Novo Nordisk returns the argument in Litter. “The question is not whether we can afford to reimburse treatment, but rather whether we have the capacity not to do so,” says Axel De Muyt, general manager BeLux of the company. The manufacturer emphasizes that targeted reimbursement would reduce the financial and social burden linked to some 200 diseases associated with obesity – diabetes, hypertension, cardiovascular diseases.
The office of Minister of Health Frank Vandenbroucke indicates for its part that the files are being analyzed by the reimbursement commission, with no timetable announced.
Ozempic increasingly used in Luxembourg
The solution would be in the middle of the ford, as often. The medical world is calling in particular for reimbursement limited to people who have significant risk factors. But nevertheless insists: reimbursing the drug without financing the support – nutritionists, physiotherapists, psychologists – “does not make sense”.
Medicine then, but also better lifestyle? The response from specialists is unanimous: medicine cannot do everything. We need global support. The problem should cross all public policies, from land use planning to mobility, including food taxation, work organization and sport. We are far from it.

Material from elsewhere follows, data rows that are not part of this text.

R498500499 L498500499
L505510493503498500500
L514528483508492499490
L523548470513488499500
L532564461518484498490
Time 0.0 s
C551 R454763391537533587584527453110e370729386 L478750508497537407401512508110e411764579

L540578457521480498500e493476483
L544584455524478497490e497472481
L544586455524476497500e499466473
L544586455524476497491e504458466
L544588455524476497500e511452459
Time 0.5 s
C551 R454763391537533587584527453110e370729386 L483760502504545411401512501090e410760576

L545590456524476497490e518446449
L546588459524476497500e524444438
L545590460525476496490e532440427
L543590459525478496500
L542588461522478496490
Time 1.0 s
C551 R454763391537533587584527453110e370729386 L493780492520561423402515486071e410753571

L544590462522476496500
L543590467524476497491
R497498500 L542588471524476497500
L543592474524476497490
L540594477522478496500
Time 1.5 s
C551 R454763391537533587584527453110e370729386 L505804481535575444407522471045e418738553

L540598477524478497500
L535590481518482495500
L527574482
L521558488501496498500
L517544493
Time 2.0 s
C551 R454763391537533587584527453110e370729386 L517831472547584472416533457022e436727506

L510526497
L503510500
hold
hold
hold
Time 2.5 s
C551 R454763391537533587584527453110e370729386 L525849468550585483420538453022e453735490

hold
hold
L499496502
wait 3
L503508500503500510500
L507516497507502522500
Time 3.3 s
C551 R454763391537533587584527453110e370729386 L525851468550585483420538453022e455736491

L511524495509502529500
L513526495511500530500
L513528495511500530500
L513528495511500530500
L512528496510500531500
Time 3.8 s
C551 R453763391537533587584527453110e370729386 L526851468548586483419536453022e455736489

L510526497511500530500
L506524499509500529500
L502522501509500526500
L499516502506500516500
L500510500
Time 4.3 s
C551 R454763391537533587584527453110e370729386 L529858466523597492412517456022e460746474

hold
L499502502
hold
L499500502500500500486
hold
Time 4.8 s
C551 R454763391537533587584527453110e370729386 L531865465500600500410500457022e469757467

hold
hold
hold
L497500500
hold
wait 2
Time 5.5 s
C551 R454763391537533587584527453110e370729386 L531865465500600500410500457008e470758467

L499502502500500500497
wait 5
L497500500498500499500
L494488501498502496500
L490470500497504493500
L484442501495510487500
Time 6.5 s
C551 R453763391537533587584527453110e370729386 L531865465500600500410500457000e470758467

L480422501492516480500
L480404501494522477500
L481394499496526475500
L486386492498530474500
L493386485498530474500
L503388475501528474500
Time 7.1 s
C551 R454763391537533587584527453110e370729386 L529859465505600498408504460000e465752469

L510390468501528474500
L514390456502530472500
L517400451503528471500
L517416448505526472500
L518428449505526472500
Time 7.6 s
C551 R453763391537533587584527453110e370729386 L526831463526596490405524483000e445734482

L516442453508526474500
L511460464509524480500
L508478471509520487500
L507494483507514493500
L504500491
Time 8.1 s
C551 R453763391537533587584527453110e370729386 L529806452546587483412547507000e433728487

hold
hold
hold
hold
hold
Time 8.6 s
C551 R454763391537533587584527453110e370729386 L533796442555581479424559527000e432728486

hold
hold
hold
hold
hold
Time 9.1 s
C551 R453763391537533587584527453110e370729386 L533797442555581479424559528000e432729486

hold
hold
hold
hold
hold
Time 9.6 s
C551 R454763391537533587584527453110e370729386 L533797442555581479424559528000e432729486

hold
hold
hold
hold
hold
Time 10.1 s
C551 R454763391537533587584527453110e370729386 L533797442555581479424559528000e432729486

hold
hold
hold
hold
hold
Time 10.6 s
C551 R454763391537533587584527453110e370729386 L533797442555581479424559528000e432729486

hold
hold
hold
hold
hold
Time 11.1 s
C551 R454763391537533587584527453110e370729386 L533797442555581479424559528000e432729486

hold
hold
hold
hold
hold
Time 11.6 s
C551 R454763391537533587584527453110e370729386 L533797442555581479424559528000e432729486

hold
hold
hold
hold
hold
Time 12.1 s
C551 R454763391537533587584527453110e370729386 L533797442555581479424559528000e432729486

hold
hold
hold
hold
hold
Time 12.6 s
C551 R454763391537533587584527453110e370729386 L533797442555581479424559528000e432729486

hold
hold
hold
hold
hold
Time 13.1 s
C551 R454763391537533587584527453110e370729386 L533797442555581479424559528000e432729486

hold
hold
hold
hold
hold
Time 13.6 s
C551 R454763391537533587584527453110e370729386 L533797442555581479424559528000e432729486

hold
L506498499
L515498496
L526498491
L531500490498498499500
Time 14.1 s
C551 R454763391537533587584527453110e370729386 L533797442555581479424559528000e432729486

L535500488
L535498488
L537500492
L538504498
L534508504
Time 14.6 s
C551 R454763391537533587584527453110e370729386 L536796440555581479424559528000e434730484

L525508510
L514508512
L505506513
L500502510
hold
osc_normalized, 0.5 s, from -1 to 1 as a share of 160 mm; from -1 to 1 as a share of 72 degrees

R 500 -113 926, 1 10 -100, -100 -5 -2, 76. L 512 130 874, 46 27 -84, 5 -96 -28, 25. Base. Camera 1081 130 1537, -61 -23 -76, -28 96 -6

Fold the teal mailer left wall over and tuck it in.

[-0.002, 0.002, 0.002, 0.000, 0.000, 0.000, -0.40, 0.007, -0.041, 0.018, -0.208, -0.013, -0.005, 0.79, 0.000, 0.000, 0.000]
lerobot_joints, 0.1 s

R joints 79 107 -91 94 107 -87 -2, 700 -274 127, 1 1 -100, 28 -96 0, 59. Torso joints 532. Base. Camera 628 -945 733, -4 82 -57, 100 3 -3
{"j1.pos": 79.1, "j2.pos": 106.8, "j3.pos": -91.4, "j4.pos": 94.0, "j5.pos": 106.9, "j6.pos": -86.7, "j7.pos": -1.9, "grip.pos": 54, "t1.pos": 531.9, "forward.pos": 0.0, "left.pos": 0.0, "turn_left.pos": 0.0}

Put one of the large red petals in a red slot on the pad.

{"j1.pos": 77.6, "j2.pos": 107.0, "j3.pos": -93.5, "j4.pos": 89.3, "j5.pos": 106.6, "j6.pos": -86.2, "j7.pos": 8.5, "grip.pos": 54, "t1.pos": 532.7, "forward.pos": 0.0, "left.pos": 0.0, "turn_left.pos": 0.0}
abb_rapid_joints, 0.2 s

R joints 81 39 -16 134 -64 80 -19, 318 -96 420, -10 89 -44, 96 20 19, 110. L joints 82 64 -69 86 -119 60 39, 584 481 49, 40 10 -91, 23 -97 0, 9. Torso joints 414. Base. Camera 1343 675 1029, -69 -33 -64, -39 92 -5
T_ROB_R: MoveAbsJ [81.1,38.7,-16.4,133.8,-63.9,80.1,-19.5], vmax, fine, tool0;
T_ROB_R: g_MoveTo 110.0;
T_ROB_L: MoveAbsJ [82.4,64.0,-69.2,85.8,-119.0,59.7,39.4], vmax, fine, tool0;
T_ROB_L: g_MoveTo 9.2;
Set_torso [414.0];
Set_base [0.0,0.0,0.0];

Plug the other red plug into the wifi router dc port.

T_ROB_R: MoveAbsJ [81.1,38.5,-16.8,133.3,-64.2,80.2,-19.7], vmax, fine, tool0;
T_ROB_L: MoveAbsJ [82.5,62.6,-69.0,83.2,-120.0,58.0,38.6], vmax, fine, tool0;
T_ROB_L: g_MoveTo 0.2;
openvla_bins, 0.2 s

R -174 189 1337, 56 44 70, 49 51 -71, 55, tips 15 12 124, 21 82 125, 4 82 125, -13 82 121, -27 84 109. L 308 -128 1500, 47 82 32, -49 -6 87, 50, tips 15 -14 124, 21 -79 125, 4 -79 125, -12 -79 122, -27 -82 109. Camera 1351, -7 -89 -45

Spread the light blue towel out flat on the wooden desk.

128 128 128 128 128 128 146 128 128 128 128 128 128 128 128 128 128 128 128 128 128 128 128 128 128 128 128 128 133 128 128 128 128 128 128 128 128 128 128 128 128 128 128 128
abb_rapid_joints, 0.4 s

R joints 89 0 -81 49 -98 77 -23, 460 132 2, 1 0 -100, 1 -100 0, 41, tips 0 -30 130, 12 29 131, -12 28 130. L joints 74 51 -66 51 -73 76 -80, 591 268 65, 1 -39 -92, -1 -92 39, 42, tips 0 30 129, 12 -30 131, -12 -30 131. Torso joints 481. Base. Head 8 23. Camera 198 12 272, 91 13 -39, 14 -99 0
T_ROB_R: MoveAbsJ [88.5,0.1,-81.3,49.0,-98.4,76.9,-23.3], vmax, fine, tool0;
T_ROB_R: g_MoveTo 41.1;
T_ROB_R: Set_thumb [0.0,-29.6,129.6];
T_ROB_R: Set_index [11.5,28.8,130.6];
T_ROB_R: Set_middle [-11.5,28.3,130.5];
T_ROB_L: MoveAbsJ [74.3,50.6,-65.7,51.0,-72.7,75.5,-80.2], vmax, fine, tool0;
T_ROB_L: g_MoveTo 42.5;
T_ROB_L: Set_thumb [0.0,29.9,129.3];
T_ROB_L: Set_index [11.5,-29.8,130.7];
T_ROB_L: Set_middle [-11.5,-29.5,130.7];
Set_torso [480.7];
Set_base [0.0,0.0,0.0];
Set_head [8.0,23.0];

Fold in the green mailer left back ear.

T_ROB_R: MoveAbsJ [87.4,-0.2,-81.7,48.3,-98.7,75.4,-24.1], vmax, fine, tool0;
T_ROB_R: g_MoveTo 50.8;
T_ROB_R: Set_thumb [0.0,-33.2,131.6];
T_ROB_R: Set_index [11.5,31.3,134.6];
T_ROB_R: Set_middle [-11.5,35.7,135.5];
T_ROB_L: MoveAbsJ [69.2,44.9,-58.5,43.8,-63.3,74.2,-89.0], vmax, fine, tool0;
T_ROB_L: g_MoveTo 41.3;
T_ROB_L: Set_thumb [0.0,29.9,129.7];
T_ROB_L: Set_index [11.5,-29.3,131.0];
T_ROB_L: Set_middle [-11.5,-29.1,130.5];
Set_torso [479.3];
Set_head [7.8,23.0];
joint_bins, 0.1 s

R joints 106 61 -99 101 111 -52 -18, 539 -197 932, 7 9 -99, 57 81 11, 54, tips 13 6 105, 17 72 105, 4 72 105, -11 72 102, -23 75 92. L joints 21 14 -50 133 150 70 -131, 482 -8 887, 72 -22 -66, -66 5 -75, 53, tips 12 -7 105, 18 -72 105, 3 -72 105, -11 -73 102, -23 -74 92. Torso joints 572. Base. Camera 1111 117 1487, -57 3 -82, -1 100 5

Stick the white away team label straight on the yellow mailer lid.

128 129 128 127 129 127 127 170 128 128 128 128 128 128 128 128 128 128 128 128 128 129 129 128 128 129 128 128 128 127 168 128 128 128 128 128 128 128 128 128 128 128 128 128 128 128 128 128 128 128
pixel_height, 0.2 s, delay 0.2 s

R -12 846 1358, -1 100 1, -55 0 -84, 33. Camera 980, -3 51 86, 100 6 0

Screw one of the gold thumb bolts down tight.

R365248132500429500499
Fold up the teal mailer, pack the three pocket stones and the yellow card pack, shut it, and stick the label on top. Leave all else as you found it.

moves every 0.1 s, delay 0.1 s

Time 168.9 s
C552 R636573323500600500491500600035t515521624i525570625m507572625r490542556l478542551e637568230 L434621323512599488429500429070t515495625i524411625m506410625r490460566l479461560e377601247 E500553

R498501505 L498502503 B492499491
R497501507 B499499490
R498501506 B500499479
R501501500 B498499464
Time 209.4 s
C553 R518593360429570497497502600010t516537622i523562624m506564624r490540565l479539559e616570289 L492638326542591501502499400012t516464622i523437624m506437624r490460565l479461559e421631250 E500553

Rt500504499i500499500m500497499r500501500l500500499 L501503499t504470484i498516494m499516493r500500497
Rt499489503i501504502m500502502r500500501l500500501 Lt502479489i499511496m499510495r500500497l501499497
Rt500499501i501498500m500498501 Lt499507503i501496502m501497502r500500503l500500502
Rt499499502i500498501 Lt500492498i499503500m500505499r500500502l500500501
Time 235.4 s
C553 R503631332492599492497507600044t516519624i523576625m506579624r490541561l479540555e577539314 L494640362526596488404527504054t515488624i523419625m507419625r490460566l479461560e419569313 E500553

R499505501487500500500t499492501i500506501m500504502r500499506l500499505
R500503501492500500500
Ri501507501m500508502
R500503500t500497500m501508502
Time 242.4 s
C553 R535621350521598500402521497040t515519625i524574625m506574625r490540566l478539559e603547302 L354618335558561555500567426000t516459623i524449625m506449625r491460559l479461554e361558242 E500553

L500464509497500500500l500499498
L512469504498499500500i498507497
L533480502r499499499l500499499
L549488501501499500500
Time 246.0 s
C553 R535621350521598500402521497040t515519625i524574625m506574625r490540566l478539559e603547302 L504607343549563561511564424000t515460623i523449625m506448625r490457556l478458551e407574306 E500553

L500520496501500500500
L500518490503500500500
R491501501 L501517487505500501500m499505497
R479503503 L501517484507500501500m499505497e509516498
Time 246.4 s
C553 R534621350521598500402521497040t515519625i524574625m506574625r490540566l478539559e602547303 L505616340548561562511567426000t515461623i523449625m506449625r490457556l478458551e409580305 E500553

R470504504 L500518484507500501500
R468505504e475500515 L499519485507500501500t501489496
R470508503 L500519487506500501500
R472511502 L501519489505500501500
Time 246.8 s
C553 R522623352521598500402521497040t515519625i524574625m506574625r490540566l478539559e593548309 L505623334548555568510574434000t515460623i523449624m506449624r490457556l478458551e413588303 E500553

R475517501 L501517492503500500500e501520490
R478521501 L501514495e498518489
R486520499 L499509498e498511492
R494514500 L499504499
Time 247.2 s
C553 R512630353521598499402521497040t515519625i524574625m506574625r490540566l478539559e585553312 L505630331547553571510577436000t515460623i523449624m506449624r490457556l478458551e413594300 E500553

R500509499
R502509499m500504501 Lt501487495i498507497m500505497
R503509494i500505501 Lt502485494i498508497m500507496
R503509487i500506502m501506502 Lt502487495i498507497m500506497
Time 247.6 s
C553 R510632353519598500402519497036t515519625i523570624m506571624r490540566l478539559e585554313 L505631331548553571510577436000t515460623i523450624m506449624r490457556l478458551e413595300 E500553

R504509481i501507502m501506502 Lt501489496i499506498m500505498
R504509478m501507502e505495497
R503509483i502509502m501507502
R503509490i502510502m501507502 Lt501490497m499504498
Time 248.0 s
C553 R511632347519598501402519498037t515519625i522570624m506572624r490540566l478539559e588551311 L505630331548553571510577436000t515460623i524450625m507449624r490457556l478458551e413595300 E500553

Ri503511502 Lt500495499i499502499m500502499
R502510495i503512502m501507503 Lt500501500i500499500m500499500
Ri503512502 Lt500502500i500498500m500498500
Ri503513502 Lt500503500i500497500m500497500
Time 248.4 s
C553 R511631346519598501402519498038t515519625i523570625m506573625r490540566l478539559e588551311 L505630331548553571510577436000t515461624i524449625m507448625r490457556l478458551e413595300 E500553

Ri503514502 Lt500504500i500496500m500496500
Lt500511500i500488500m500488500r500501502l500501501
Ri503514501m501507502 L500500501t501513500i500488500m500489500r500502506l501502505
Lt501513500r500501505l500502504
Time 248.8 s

New perspectives… and new debates ahead
Other debates are pressing on the doorstep of Western society. Beyond weight loss, new molecules are opening up unexpected avenues. A study published at the beginning of March in the British Medical Journal suggests that GLP-1 analogs could reduce addictive behaviors — alcohol, nicotine, cocaine, opioids. So why not investigate this avenue further?
In high-level sport, moreover, semaglutide is put under surveillance by the World Anti-Doping Agency, which must decide by the end of 2027 on a possible classification as a doping product.
Finally, there is the phenomenon known as the “Ozempic face” – an emaciated face resulting from too rapid fat loss – which illustrates how these treatments serve the strong return of the cult of (extreme) thinness. Demi Moore has, despite herself, become the controversial symbol in the celebrity press and on social networks, ruthless towards the American actress of Ghost and of Indecent proposal.